By Shaun Flores
Race OCD, is a theme I rarely see spoken about in the OCD community, it's a taboo among taboos, shame amongst all shames. We need to open up these conversations. As a young black man living with OCD, I see the hardship OCD causes, and yet through living with OCD I want to see others living with OCD and the many themes also live a life they deserve to live.
In our society currently, we work towards being as far away from any of the “ics” in society: Racist, homophobic, transphobic and misognistic are some of the few I am able to name.
Whilst scrolling tik tok a while ago I saw a young white girl post up a video informing her followers how her OCD intrusive thoughts make her believe she is a racist, chaos on social media ensued. Other ethnic minorities simply said she is “racist”, what was sad is that once again this shut down any sort of conversation. The video has since been removed which inspired me to write this blog.
Race OCD is defined as : “unwanted, repetitive racist thoughts accompanied by fears of being a racist.” I myself have had Race OCD, but it popped in and out, thoughts of being a racist and the racial slurs in my head for every single race.
Movements such as Black Lives Matter brought to the forefront difficult conversations around race, which were swept under the carpet by society. Through this we saw the racial landscape change and conversations were being had which were uncomfortable, difficult, but most importantly needed.
A brain like a sponge clinging onto a new theme, as we say goodbye to one theme another one waits in line. OCD latches onto themes and makes people question every single one of their values. OCD thoughts are ego-dystonic meaning they are against your morals and values.
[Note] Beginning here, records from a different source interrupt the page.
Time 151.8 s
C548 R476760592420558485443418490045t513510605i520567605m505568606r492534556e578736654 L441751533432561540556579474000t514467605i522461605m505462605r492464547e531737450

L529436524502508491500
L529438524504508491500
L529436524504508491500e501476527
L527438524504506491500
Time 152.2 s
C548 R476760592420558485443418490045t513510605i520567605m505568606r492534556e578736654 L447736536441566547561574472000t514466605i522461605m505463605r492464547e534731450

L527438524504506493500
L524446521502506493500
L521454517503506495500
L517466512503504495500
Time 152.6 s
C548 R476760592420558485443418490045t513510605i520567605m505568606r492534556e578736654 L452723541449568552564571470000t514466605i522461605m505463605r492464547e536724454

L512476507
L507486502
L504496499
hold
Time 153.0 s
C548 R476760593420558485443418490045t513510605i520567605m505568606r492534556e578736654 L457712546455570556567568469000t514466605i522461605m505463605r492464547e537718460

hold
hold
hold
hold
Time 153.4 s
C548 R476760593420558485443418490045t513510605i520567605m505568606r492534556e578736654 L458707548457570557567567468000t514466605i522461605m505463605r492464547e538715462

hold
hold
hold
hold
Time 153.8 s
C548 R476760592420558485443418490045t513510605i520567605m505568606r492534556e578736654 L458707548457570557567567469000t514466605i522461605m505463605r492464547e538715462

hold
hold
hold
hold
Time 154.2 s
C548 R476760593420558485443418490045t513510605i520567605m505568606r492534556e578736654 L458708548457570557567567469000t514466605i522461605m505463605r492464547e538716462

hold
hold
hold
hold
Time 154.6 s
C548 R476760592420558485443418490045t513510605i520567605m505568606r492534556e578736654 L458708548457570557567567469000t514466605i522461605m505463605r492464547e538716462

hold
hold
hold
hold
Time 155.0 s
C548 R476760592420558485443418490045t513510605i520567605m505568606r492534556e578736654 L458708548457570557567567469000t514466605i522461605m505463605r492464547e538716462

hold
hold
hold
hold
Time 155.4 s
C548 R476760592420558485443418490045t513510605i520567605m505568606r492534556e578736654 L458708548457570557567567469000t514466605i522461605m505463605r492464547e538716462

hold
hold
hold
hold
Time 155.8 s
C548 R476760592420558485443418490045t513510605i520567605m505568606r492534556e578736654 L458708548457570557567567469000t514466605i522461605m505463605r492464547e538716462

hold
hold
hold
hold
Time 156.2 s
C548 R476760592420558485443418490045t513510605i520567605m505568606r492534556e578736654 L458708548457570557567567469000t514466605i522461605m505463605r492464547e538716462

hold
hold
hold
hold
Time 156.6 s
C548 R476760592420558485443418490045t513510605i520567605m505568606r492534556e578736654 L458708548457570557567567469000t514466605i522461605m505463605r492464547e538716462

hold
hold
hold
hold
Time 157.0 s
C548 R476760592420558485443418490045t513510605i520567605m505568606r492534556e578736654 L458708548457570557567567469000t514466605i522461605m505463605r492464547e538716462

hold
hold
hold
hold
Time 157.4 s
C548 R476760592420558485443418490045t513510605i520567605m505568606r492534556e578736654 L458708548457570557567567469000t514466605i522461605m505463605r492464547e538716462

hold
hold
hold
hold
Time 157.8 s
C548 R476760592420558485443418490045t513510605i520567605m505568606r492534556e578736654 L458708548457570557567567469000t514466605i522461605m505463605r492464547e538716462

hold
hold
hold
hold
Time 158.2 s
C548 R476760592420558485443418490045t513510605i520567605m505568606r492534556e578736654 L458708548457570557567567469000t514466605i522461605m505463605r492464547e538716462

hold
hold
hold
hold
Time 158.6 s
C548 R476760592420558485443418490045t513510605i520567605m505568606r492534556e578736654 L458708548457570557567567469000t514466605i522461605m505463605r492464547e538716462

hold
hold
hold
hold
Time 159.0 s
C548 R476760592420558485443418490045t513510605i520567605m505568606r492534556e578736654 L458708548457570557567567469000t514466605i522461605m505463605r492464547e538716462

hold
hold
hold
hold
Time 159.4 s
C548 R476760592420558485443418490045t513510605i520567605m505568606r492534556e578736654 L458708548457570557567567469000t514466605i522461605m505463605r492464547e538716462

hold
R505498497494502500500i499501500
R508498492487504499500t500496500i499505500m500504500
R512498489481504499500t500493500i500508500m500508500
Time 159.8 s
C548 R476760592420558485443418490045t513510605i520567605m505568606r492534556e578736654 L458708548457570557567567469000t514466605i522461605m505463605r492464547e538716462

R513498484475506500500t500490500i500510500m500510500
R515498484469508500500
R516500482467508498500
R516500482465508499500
In the wake of The Black Lives movement and in particular, George Floyd’s murder where we saw several weeks of protesting, and allies coming out to support black people. I am sure many people with or without OCD questioned their values, and wanted to be seen as “anti-racist” and I am of the strong belief that many would have developed Race OCD, due to the fear that if they weren't in solidarity with the movement the were simply “racist” alongside the media onslaught and constant coverage of black trauma.
Through this was the sinister idea that all white people were racist, and for us who live with OCD, we already have an overactive imagination.
When social media was littered with death, protests and proposed solutions many posted black squares in solidarity with the black lives matter movement. Someone with Race OCD would be worried they were a racist. A compulsion could potentially be to post the square out of sheer guilt, worry and anxiety. A wider society plays an effect on mental health in places where we don't expect it.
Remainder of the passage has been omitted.